Monday, July 28, 2014

Why Every Gamer Needs a Dreamcast


The Sega Dreamcast set first-day sales records when it debuted on 9/9/99. It boasted the first 128-bit processor in a game system, built-in online connectivity, an innovative memory card that doubled as a miniature hand-held gaming device, and a proprietary disc that could hold one full gigabyte of information. It ran a version of Windows CE for easy programming, or programmers could access the CPU and GPU directly. Its GPU was a special version of the PowerVR processor used in PCs of the time. Its processors could render up to 7 million polygons per second, making it almost 20 times as powerful, polygon-wise, as the Playstation 1.

When the next wave of 128-bit systems hit, they were billed as much more powerful than the Dreamcast. Let's check the numbers:

Nintendo 64 - @100,000 pps (polygons per second), but with major additional graphic effects
Sega Saturn - @200,000 pps, slightly fewer depending on the effects used
Sony Playstation - @360,000 pps depending on the effects being used

Sega Dreamcast - @7million pps
Nintendo Gamecube - @16 million pps
Sony Playstation 2 - @66 million pps
Xbox - @100 million pps

Nintendo Wii - @65 million pps
Sony Playstation 3 - @333 million pps (as assessed by outside testers)
Xbox 360 - @500 million pps

By the way, none of these maximum polygon counts reflects what's actually going to happen in a game situation.
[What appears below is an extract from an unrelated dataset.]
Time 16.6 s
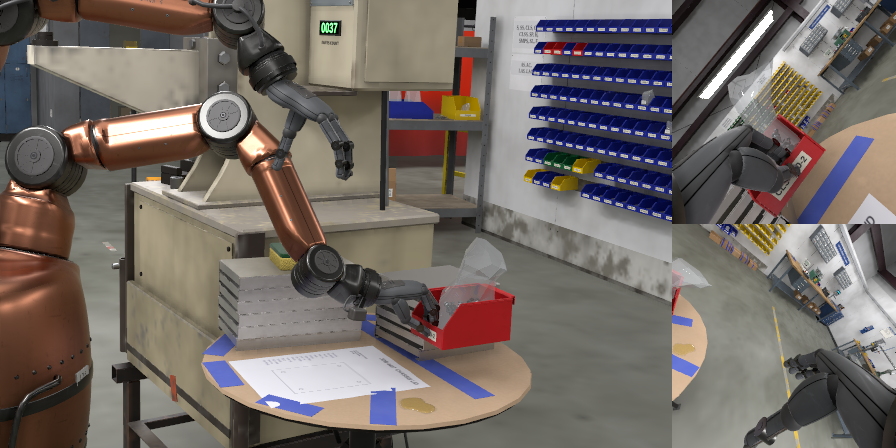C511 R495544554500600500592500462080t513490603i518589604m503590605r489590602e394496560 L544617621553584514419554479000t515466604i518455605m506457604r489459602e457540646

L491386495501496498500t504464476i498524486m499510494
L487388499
In a game, you might see about half of the benchmarked pps being used, largely to avoid overtaxing the system and messing up gameplay. Notice a few things, however.

1. Out of the three 32/64-bit era systems, the N64 had the most amazing graphics, but could render the fewest polygons per second.
2. The Dreamcast and Gamecube numbers were not far apart.
3. Gamecube graphics were indistinguishable from most PS2 and Xbox graphics.
4. Games that really pushed what the Dreamcast could do would look right at home on the other 128-bit systems.

Some examples:


Dead or Alive 2
 
 


Ferrari F355 Challenge
 
 
Sega GT
 

Shenmue
 

Skies of Arcadia
 
 
 
Soul Calibur
 
 
However, let's not spend too much time rehashing ancient history. (I may have done that already.) Modern systems (Xbox One, PS4) put anything before them to shame, and they haven't even begun to push what the machines can do. It's not all about the polys, or the Teraflops or whatever. It's about the games. The Dreamcast was the first game system to create convincing graphics. I remember my father-in-law watching us play UFC and asking who was winning, and being surprised it was a game and not a Pay Per View match.
 
There's another, even more important reason to own a Dreamcast -- it emulates other systems very, very well. If you want to back up all of your old Atari 2600, NES, Genesis, and NeoGeo Games, the Dreamcast can and will play them, all this without having to mod the system.
 
That's right, no modding!
 
Yes, I know your PC can do all of that as well, maybe even your cell phone. But there's nothing quite like laying back on the couch with an actual console controller in your hand, playing games on an actual TV. The Dreamcast also makes a great base for building an arcade unit. (I'll show mine off in a later post.)
 
Last but not least, the Dreamcast was made to run in VGA mode with a special attachment, and that signal can be upconverted to 1080p with the right equipment. This means it will look right at home on your HDTV.
 
Additionally, because of the ease of use of the Windows CE operating system, people are still making games for Dreamcast. My favorite homebrew site is theisozone.com. There you will find all the tools you need to back up your games from older systems onto discs that play on Dreamcast, plus a host of new, homebrew titles, some surprisingly awesome.